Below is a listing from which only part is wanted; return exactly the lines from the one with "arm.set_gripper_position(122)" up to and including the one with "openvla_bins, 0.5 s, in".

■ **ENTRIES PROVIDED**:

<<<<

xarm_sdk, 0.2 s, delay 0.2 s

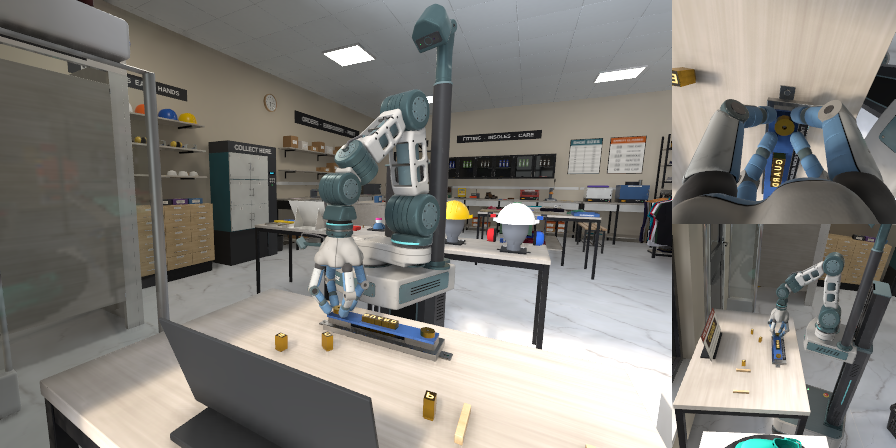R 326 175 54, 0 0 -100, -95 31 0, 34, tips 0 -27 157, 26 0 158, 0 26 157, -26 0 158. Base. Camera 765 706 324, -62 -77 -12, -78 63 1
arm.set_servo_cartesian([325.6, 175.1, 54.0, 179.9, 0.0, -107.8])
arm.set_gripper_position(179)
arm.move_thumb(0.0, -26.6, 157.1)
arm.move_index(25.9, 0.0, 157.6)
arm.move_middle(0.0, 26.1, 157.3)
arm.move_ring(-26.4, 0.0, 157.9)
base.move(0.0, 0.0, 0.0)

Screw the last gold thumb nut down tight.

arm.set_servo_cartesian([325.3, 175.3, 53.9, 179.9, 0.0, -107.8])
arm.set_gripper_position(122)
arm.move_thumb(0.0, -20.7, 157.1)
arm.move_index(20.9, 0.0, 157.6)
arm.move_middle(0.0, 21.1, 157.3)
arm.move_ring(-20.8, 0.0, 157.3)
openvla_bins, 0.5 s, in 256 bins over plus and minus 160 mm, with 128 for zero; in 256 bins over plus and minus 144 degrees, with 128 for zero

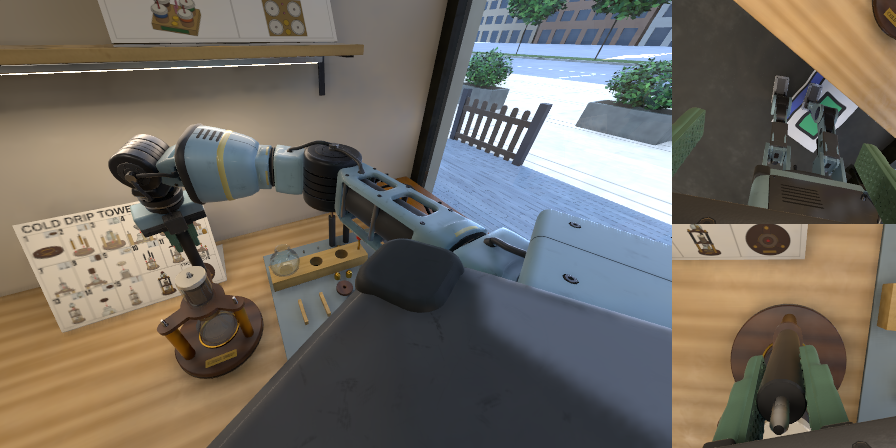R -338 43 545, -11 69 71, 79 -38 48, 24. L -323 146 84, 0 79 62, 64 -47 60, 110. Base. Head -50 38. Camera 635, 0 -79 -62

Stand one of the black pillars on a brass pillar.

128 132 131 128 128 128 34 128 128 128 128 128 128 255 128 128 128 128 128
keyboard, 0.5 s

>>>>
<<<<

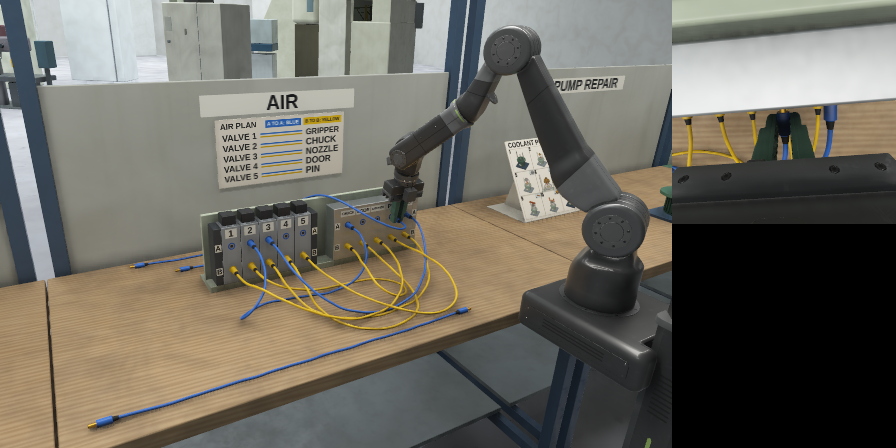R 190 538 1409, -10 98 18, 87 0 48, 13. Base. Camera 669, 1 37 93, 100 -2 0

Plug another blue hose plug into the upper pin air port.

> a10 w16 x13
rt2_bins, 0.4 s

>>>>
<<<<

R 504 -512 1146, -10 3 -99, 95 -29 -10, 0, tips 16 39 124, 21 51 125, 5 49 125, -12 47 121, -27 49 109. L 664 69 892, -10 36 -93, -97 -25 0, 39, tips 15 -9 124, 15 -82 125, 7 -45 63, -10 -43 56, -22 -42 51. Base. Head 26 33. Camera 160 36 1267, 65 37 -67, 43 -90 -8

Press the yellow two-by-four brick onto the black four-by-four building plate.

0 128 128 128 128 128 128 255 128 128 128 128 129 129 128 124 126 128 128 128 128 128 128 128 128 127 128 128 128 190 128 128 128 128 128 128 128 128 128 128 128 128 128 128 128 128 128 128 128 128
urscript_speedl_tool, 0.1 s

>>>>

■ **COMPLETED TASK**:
arm.set_gripper_position(122)
arm.move_thumb(0.0, -20.7, 157.1)
arm.move_index(20.9, 0.0, 157.6)
arm.move_middle(0.0, 21.1, 157.3)
arm.move_ring(-20.8, 0.0, 157.3)
openvla_bins, 0.5 s, in 256 bins over plus and minus 160 mm, with 128 for zero; in 256 bins over plus and minus 144 degrees, with 128 for zero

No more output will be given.